On Jul 21, 2004, at 1:33 PM, Steven Critchfield wrote:

Software raid is bad. IDE hardware raid isn't much better. Software raid
is always going to eat your system alive since the CPU has to be busy
with 2 or more writes as opposed to it's normal 1.

That hasn't been my experience at all. Frankly, I've never seen a cheap (<$3k) hardware RAID controller that can touch software RAID's performance on Linux, especially in "challenging" setups, like RAID-5. Sure, software RAID eats more CPU, but most PCs have CPU to spare these days. Would you rather eat 10% of one of your Xeon CPUs to get 200 MB/sec or 100% of an Intel 960 to get 15 MB/sec?


Having said that, booting off of software RAID is a total pain in the neck in Linux. You're *much* better off buying a 3ware RAID card if you want to boot off of RAID-1 IDE drives. Avoid motherboard RAID like the plague--it's almost always just software RAID with a BIOS-level driver and a proprietary disk format.

From a TCO standpoint, the 3ware cards are usually cheaper then the time it takes to configure and manage software RAID in Linux. That'll change some day, but the day's still quite a ways off.

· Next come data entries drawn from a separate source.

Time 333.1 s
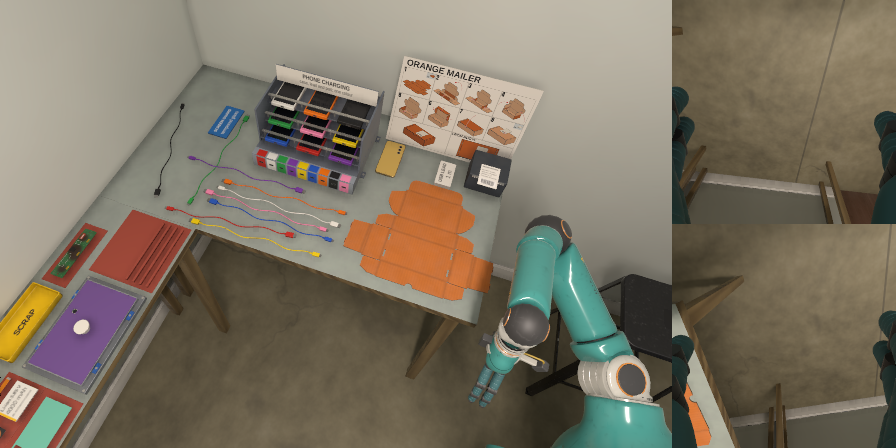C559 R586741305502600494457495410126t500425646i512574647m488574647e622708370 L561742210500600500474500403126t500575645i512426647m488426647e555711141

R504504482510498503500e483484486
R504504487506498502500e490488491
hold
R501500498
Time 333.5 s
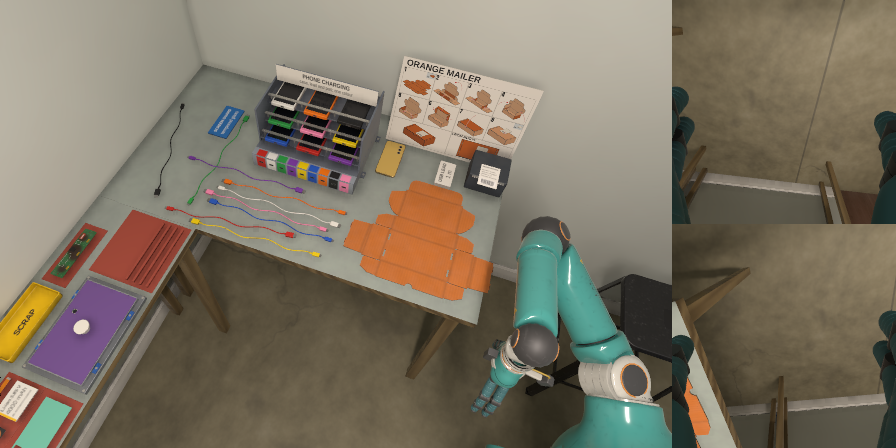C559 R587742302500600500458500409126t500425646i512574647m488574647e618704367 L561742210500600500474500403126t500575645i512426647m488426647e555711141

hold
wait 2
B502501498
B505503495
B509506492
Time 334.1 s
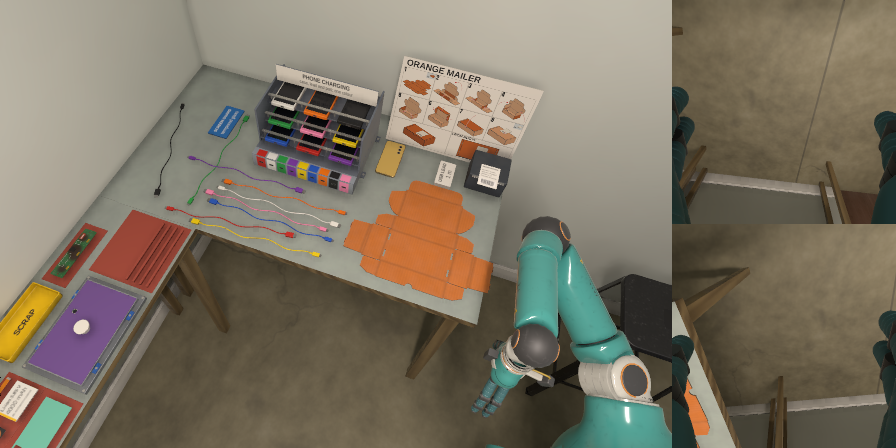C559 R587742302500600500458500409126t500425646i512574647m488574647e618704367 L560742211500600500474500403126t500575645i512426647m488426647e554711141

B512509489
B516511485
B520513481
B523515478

Raid 5 spreads the load over spindles and should take less CPU total,
but don't bet on it if it is IDE.

That's exactly backwards--RAID 5 eats more CPU then RAID 0 or 1, because it needs to XOR all of your data to generate parity. With an expensive hardware RAID controller, you'll have a fast enough CPU to handle it all on the card. With a cheaper RAID controller, you'll be massively bottlenecked whenever you're writing to disk. With software RAID, you'll eat more system CPU, but still get good streaming I/O performance. If you're doing small random writes, you'll get horrible performance unless you have a *really* bright RAID controller.


For this (and a number of other reasons), you're best off avoiding RAID 5 if you care about random I/O performance. It can be made to go fast, but you'll need to throw a lot of cash at it. The same amount of cash will frequently get you better performance with RAID 0+1 (or 1+0, depending on how you look at things).

Go SCSI or don't do RAID.

SCSI has its places--it's way faster when you care about lots of small I/O operations, and the drives are somewhat more reliable, but it's massively more expensive, especially if you're more concerned about storage capacity then performance. Personally, I'd take IDE RAID 1 over a single SCSI drive for critical data almost any day of the week. It's an engineering trade-off (the extra complexity of RAID and the higher failure rate of IDE vs the lack of a safety net with a single SCSI drive), but when money isn't growing on trees, it's a nice option to have.


In the context of Asterisk, where disk I/O is either logging or voicemail, buying a 3ware card and a pair of IDE drives seems like a decent business decision.